We’ve all heard plus size dating horror stories that leave some women gun shy when it comes to putting themselves out there. They leave them settling for way less than they deserve just to say that they have someone who at least wants to bed them. This is why it’s so important that you work on filling yourself up with the love that may not have always been afforded to you.

When it comes to dating, screw all of that ‘I hope they like me even though I’m fat’ crap. It’s debilitating and you are freely giving up your power when you do not have to. Instead, be powerful and consider your opinion. Do you even like them? Do they make you feel good? What expectations do they have to meet for you to entertain them? What are your non-negotiables? Outside of them, what kind of person do you want to be? How do you want the world to perceive you and how can you do this in the most authentic way?

The biggest turning point in my dating life came when I decided that I was a hot gyal – and I carried myself that way. I stood taller, I unapologetically took up space, and I bought clothes that I liked rather than what I was told I should be wearing. I paid attention to how they looked on my body and how I felt when I was in them. I applied self-care and beauty rituals that amplified those positive feelings for me. In addition to that, I followed people on social media who looked like me and carried themselves as the best versions of themselves at whatever size they were.
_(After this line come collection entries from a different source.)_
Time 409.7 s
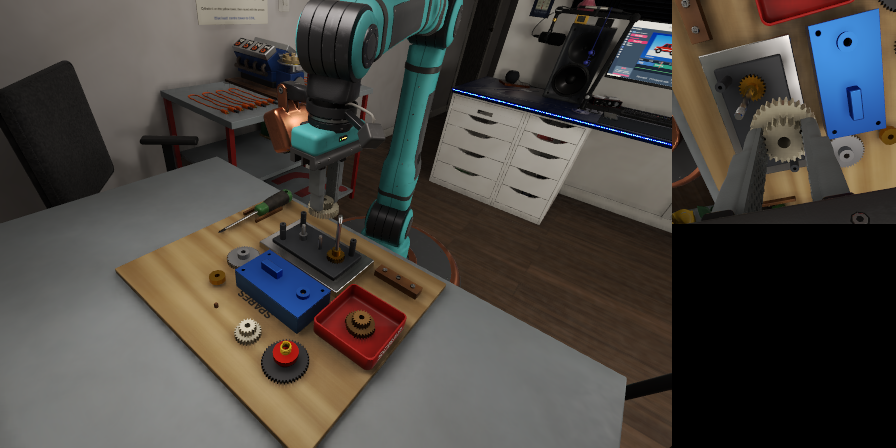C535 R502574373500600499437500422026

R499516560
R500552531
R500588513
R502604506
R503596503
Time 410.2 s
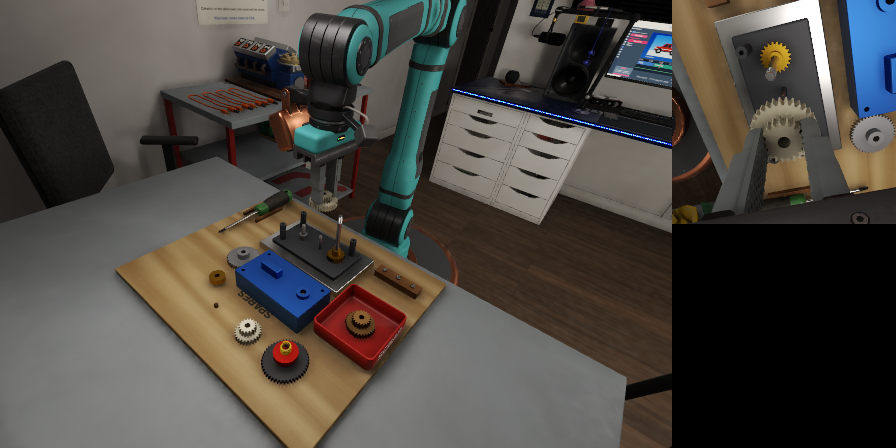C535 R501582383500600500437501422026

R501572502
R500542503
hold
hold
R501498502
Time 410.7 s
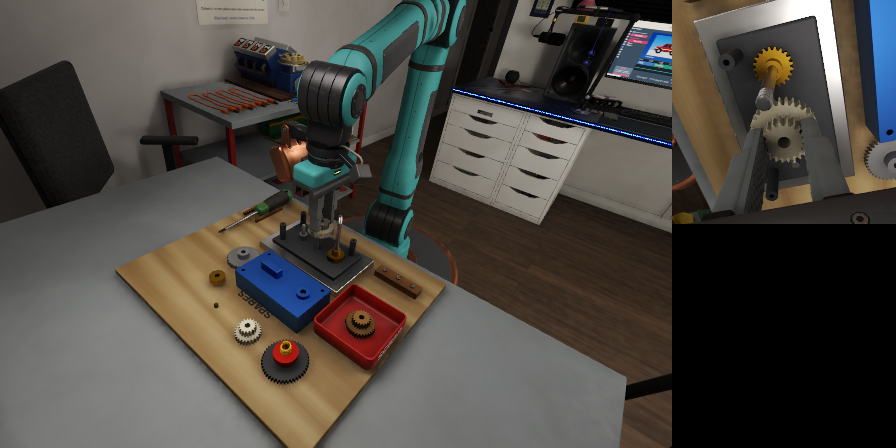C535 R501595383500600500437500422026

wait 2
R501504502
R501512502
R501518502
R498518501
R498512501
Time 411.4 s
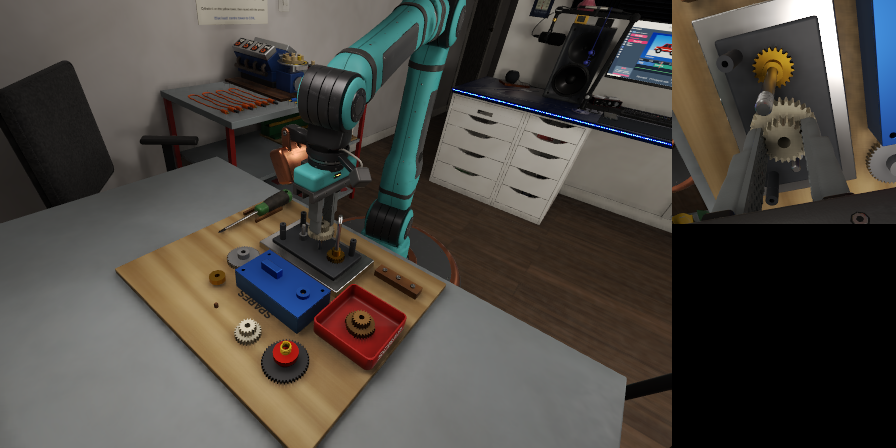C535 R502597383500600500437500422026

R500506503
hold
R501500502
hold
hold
I hung out with people who celebrated me, as opposed to those who (intentionally or not) brought me down. I got comfortable with complimenting myself and when I received compliments, instead of awkwardly brushing it off, I learned to say thank you. The culmination of these small acts transformed my dating experiences. By holding myself in a higher regard and projecting that to the world, the world began to respond to me differently and the calibre of people I attracted matched my energy. This in turn made dating easier. The energy went from, “You’re pretty for a big girl,” to, “You’re pretty”, period.

I won’t pretend that things are always daisies and sunshine just because my mindset and how I present myself changed, because you can’t control how the whole world reacts to you. But you can control how you react to their reactions. Realise that you don’t have to take on the issues that people have with your body, because it’s none of their business. More often than not, people are projecting their issues onto you, trying to build themselves up by using the hurt they cause you as a stepping stone. Their opinions are not your problem unless you make it so.

Understand that no matter how much weight you lose or gain, how much money you make, how smart, accomplished, kind, funny or conventionally attractive you are, there will always be somebody out there that will take issue with you. Why waste your time trying to live up to standards that will never be good enough for people who are hell bent on not liking you? Like yourself. Go after the kind of partners/relationships/dating experiences you want and know that these things are as attainable to you as they are to anyone else. Know that you are not lucky to get them when you do, you got them because you deserve them as much as anyone else.